Enable/Disable Show Passwords
April 15, 2024 Thunderbird is Insecure There is missing functionality issues
1. How to Disable the "SHOW PASSWORD" Button in Security Settings 2. Either implement with a Password Password option, only to show the Passwords or 3. Allow the ability to Disable the Button
back in 1916-18 the ability to disable the "SHOW PASSWORD" Button worked with with a variation of the following at that time user_pref("pref.privacy.disable_button.view_passwords", true); I believe I created and used chrome.css or chrome.js
At some point this functionality ceased to work.
Now, I have scoured the Net to figure out a Solution simply setting the value to True, gets reset by Thunderbird, TB does not save it. it always reverts back to False and the button remains available and does not disable
I have tried everything, adding it in user.js, settings.js, userChrome.js I put it in every directory, nothing seems to work
Do I have to Lock it? - How? confusing and disappointing.
Please provide a simple step by step Solution to the problem
Thank you
Όλες οι απαντήσεις (9)
The simple solution is to set a primary password. That prevents showing the password.

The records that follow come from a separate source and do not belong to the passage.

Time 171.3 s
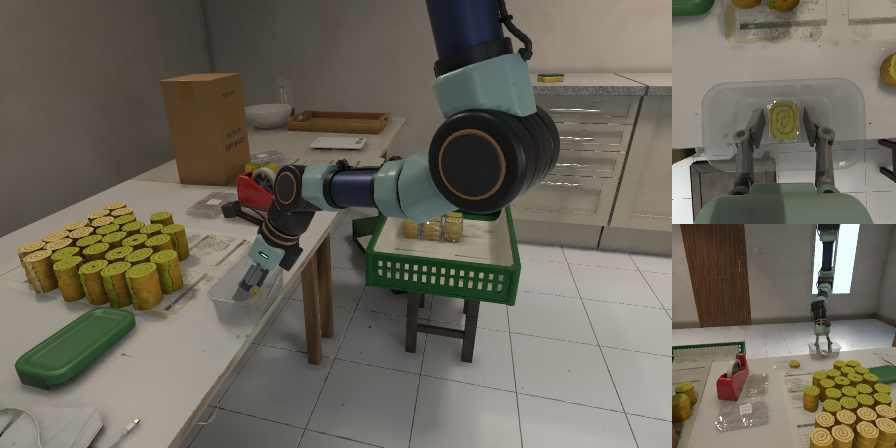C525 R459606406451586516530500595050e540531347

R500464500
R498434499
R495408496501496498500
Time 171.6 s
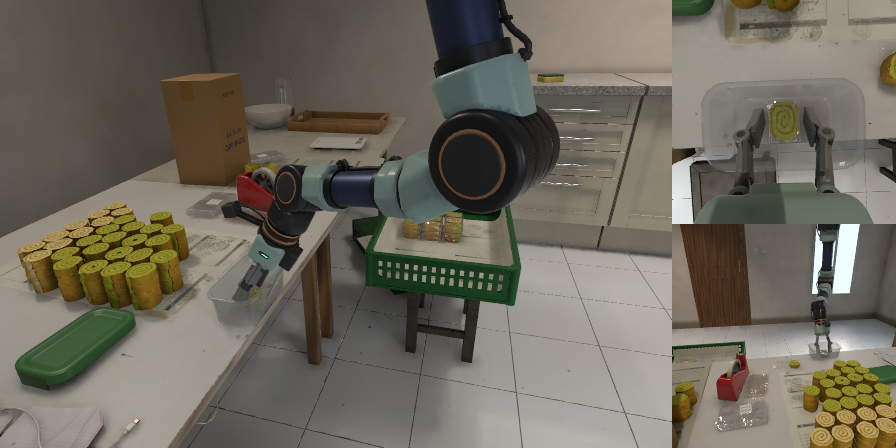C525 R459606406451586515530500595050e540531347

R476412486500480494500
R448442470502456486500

Primary Password is not the answer
TB prevents people from viewing the password security alright and it also prevents people from sending emails alright but it allows people to view emails - not all right
Whats the point of having a Primary Password, and Thunderbird allows people to view emails, simply pres escape multiple times and your in. and then it pesters you for the primary password all the time
Passwords are critical security points
I see 2 scenarios 1 Password protect all of TB - Primary Password 2 Password protect the Password section, or disable it.
I dont want anyone to see my passwords
Thank you, but I need a Solution for the Password Section, alone
The fix you want has been in review for almost five years. In bugzilla at
https://bugzilla.mozilla.org/show_bug.cgi?id=1566458 so, will they ever stop debating and implement a simple solution? We can only hope. Latest update on the bug indicates we may be getting closer to fixing this. I share your concerns and my opinion is already in the bug report.
Hi David,
I feel we are getting off subject. The Link provided discusses Primary passwords, not what I am looking for.
My Problem is the following: I need to disable the "SHOW PASSWORD" Button in the Security Section
I want to Secure (or Disable) that Button It reveals all of my passwords Anyone can gain access to it.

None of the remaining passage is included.